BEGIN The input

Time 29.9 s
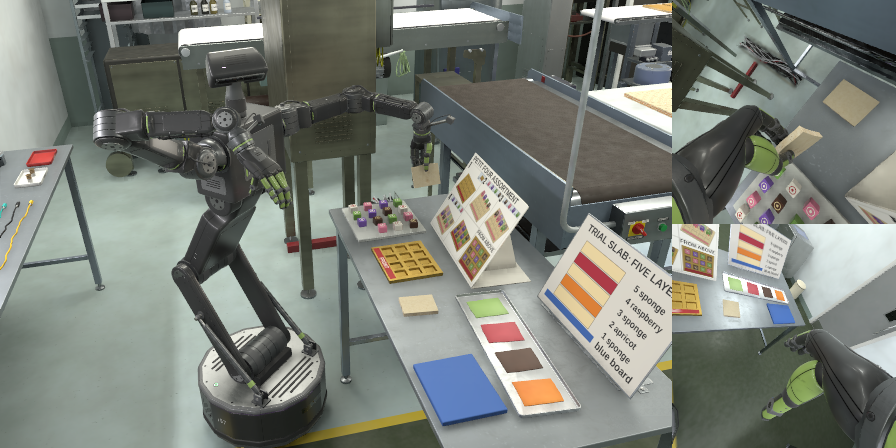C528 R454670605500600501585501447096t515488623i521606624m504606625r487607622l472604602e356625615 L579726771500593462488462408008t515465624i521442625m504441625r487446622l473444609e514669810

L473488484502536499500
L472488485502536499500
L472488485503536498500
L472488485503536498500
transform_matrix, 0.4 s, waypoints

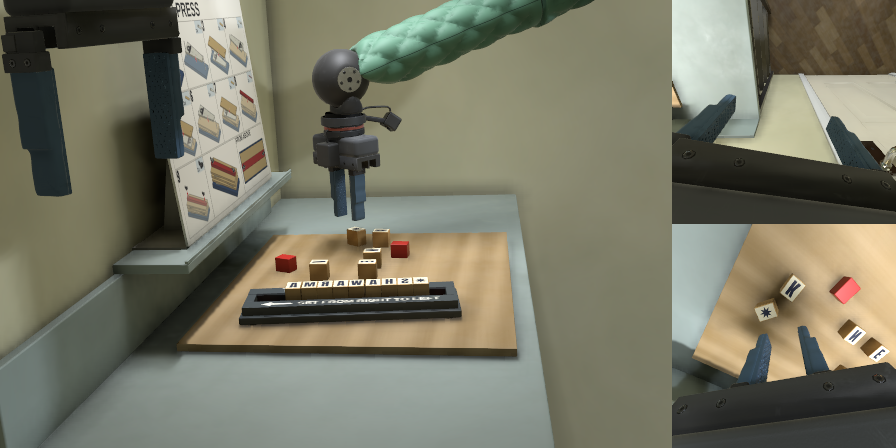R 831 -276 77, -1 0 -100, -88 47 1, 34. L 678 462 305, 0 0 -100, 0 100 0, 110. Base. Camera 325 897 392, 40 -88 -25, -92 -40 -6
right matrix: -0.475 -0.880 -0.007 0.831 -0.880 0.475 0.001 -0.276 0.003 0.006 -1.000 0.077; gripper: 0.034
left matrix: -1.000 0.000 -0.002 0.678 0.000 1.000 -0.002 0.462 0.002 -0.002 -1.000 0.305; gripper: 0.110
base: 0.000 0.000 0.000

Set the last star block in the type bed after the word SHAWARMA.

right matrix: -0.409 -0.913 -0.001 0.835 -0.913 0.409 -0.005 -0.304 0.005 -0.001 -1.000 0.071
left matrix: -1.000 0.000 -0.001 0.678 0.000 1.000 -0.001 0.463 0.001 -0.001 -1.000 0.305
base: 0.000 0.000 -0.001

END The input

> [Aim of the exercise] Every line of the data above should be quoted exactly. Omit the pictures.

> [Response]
Time 29.9 s
C528 R454670605500600501585501447096t515488623i521606624m504606625r487607622l472604602e356625615 L579726771500593462488462408008t515465624i521442625m504441625r487446622l473444609e514669810

L473488484502536499500
L472488485502536499500
L472488485503536498500
L472488485503536498500
transform_matrix, 0.4 s, waypoints

R 831 -276 77, -1 0 -100, -88 47 1, 34. L 678 462 305, 0 0 -100, 0 100 0, 110. Base. Camera 325 897 392, 40 -88 -25, -92 -40 -6
right matrix: -0.475 -0.880 -0.007 0.831 -0.880 0.475 0.001 -0.276 0.003 0.006 -1.000 0.077; gripper: 0.034
left matrix: -1.000 0.000 -0.002 0.678 0.000 1.000 -0.002 0.462 0.002 -0.002 -1.000 0.305; gripper: 0.110
base: 0.000 0.000 0.000

Set the last star block in the type bed after the word SHAWARMA.

right matrix: -0.409 -0.913 -0.001 0.835 -0.913 0.409 -0.005 -0.304 0.005 -0.001 -1.000 0.071
left matrix: -1.000 0.000 -0.001 0.678 0.000 1.000 -0.001 0.463 0.001 -0.001 -1.000 0.305
base: 0.000 0.000 -0.001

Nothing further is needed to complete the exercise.